The question is imperative, then, What ideals persist from this democratic experience of the West; and have they acquired sufficient momentum to sustain themselves under conditions so radically unlike those in the days of their origin? In other words, the question put at the beginning of this discussion becomes pertinent. Under the forms of the American democracy is there in reality evolving such a concentration of economic and social power in the hands of a comparatively few men as may make political democracy an appearance rather than a reality? The free lands are gone. The material forces that gave vitality to Western democracy are passing away. It is to the realm of the spirit, to the domain of ideals and legislation, that we must look for Western influence upon democracy in our own days.

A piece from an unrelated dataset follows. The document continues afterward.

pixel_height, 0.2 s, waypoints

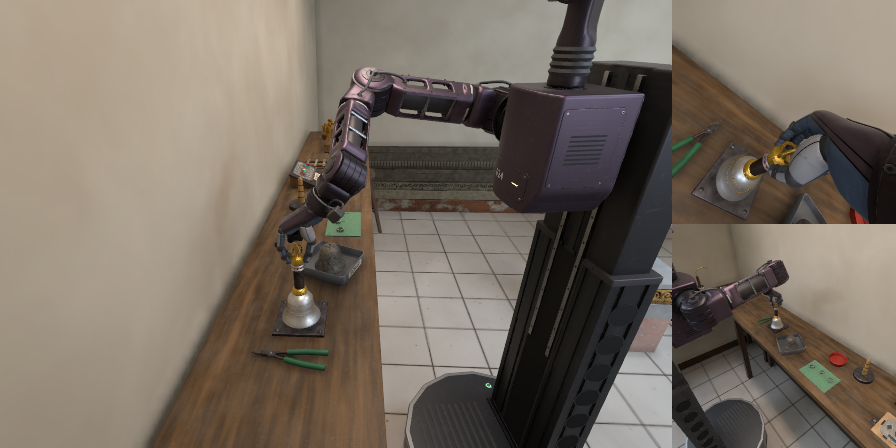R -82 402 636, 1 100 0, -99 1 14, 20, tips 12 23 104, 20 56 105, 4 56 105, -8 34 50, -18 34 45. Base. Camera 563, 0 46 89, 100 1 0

Western democracy has been from the time of its birth idealistic. The very fact of the wilderness appealed to men as a fair, blank page on which to write a new chapter in the story of man's struggle for a higher type of society. The Western wilds, from the Alleghanies to the Pacific, constituted the richest free gift that was ever spread out before civilized man. To the peasant and artisan of the Old World, bound by the chains of social class, as old as custom and as inevitable as fate, the West offered an exit into a free life and greater well-being among the bounties of nature, into the midst of resources that demanded manly exertion, and that gave in return the chance for indefinite ascent in the scale of social advance. "To each she offered gifts after his will." Never again can such an opportunity come to the sons of men. It was unique, and the thing is so near us, so much a part of our lives, that we do not even yet comprehend its full significance. The existence of this land of opportunity has made America the goal of idealists from the days of the Pilgrim Fathers. With all the materialism of the pioneer movements, this idealistic conception of the vacant lands as an opportunity for a new order of things is unmistakably present. Kipling's "Song of the English" has given it expression:—
"We were dreamers, dreaming greatly, in the man-stifled town;
We yearned beyond the sky-line where the strange roads go down.
Came the Whisper, came the Vision, came the Power with the Need,
Till the Soul that is not man's soul was lent us to lead.
As the deer breaks—as the steer breaks—from the herd where they graze,
In the faith of little children we went on our ways.
Then the wood failed—then the food failed—then the last water dried—
In the faith of little children we lay down and died.